I mentioned I thought racism would be a major factor in the plot, except it is so for only one of the plots. There are angry crowds outside the house of the Black family all day and night, but that doesn’t have anything directly to do with what is happening at the house of Damon and Moore.
Once I realized the plots are parallel, but without much impact on each other, it wasn’t any strain to figure out Damon had hired Fleshler and Hassell to kill his wheelchair-bound wife, with the intention of paying off the thugs with the life insurance money he hopes to collect. What he didn’t expect is a crooked insurance investigator (Jason Isaacs) who can see right through the scheme and demands the money himself. None of these developments are surprising.

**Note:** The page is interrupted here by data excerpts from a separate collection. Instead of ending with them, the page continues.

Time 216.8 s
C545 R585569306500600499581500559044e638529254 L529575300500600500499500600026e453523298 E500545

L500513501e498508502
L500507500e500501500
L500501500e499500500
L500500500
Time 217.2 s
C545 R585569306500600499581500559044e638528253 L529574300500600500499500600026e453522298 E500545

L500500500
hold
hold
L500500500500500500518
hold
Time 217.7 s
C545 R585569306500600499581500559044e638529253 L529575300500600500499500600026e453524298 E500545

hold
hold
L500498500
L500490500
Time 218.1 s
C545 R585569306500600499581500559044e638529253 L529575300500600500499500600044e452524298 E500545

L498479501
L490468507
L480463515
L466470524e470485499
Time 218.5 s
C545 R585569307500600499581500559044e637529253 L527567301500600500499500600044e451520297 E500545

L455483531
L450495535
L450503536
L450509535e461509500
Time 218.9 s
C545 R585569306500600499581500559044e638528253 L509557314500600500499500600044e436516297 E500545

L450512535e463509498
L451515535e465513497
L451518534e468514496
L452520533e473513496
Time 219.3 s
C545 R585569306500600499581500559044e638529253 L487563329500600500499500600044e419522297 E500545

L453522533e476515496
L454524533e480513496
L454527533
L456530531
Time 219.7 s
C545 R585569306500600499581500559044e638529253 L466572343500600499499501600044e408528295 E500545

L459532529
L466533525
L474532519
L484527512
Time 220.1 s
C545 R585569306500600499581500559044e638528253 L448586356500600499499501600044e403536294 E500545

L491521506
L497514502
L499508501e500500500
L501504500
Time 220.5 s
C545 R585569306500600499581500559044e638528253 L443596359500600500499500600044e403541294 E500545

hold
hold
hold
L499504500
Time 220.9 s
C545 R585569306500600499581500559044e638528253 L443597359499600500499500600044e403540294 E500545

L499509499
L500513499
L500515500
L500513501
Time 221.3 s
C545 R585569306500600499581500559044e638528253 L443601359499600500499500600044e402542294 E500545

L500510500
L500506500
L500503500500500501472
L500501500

It is hard to say why Suburbicon doesn’t work, but I honestly would have been surprised if it had. One half of it is a tired and rather predictable tale of an insurance fraud murder. On a parallel track, we have a tormented Black family we never really get to know well, in a shallow examination of racism which does not produce any trenchant insights.
I wonder how far the Coen brothers had this particular script down in their drawer of undeveloped projects, and why they didn’t leave it where it was.